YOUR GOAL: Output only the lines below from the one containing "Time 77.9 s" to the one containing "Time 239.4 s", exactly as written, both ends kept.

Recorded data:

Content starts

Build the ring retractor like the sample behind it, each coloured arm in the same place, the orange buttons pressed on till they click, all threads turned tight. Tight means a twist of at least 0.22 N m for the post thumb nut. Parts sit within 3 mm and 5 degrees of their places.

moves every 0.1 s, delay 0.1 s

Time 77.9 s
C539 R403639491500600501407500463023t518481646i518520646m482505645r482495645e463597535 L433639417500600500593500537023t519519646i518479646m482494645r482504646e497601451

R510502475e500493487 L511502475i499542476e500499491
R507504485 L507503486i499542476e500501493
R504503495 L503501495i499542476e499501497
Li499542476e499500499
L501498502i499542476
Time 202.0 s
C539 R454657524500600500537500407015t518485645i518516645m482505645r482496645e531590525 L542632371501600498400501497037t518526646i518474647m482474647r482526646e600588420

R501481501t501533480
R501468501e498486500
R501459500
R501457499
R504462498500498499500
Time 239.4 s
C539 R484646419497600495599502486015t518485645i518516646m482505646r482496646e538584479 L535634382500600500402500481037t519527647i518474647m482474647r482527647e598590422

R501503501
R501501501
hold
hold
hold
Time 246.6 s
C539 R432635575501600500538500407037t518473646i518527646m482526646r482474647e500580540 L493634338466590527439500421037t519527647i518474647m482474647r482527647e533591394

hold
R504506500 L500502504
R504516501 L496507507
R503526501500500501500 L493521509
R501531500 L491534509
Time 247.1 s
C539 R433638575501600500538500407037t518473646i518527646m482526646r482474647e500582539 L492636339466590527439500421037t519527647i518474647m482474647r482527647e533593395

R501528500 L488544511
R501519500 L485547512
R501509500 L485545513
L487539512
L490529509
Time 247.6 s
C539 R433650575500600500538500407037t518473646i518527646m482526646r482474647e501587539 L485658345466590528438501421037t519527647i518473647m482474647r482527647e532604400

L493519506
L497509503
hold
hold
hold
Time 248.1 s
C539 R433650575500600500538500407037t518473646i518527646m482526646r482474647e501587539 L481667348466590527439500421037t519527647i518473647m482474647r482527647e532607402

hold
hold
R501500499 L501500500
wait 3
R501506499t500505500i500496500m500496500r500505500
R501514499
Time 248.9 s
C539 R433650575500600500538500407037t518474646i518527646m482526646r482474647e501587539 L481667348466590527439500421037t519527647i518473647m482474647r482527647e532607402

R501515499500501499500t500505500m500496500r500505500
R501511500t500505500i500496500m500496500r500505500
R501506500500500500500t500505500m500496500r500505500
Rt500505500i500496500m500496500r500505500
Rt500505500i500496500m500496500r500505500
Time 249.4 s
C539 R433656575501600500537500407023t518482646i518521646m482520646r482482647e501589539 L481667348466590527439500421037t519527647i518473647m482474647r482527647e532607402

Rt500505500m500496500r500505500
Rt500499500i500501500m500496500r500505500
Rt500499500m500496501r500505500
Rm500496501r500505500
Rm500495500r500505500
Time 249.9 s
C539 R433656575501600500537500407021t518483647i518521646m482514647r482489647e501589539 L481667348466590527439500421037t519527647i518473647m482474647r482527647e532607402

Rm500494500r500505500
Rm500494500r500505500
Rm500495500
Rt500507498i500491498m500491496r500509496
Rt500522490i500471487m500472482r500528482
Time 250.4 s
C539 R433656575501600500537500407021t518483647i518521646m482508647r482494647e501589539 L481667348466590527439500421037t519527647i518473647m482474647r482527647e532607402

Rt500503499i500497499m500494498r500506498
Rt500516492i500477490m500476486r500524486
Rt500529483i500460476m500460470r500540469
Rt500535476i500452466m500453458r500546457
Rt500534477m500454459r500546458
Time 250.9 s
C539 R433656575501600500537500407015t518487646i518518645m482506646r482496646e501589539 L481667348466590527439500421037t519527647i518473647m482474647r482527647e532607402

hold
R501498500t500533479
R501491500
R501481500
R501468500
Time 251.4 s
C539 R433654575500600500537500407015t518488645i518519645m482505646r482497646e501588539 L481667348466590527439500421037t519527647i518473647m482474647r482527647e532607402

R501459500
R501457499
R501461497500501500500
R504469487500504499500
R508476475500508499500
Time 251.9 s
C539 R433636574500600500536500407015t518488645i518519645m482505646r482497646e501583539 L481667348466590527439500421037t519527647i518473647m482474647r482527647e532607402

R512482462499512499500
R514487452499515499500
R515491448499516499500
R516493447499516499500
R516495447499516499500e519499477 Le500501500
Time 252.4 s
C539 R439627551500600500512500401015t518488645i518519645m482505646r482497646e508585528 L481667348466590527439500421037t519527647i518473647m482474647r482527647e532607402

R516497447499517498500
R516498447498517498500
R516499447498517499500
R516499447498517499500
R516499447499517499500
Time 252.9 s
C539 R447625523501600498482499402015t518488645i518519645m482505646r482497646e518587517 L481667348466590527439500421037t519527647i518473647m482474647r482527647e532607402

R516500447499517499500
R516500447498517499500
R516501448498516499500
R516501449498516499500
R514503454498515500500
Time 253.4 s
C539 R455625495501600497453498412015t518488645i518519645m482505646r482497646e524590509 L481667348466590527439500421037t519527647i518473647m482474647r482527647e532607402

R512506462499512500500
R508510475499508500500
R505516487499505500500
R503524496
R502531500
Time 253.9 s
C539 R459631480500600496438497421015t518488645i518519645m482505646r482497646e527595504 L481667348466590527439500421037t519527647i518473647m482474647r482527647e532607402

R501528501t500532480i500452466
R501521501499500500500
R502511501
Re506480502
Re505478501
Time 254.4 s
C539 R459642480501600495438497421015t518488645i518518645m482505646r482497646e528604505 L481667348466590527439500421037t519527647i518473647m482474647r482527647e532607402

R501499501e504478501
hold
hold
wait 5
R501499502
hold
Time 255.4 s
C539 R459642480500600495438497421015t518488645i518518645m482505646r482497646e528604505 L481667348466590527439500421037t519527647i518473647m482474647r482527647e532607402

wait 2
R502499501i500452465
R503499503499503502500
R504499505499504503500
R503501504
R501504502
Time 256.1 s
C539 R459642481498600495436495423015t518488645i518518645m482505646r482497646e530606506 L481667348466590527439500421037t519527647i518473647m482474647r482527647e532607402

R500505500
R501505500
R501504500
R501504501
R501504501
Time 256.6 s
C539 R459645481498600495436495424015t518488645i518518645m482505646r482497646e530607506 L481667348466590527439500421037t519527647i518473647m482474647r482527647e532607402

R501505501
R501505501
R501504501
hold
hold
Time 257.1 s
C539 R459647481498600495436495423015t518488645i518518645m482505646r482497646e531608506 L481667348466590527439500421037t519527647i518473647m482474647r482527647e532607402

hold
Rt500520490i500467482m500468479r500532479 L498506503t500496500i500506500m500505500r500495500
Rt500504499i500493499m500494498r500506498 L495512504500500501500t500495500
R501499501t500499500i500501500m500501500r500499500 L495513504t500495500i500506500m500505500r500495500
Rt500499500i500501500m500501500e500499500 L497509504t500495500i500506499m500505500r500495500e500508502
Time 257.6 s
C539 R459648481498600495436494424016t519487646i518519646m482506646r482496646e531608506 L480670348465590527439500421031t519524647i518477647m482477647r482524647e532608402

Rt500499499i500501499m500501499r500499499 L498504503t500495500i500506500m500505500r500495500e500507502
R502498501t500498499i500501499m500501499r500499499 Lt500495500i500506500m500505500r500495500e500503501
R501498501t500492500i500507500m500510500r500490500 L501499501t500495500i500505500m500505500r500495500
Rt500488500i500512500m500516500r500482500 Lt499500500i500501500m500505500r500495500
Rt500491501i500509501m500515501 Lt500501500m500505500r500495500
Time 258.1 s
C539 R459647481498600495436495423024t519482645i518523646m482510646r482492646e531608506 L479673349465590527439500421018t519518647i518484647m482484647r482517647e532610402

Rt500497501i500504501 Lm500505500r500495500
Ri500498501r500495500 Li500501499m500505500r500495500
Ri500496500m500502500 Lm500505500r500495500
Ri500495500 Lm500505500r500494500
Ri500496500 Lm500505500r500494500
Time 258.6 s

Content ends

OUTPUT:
Time 77.9 s
C539 R403639491500600501407500463023t518481646i518520646m482505645r482495645e463597535 L433639417500600500593500537023t519519646i518479646m482494645r482504646e497601451

R510502475e500493487 L511502475i499542476e500499491
R507504485 L507503486i499542476e500501493
R504503495 L503501495i499542476e499501497
Li499542476e499500499
L501498502i499542476
Time 202.0 s
C539 R454657524500600500537500407015t518485645i518516645m482505645r482496645e531590525 L542632371501600498400501497037t518526646i518474647m482474647r482526646e600588420

R501481501t501533480
R501468501e498486500
R501459500
R501457499
R504462498500498499500
Time 239.4 s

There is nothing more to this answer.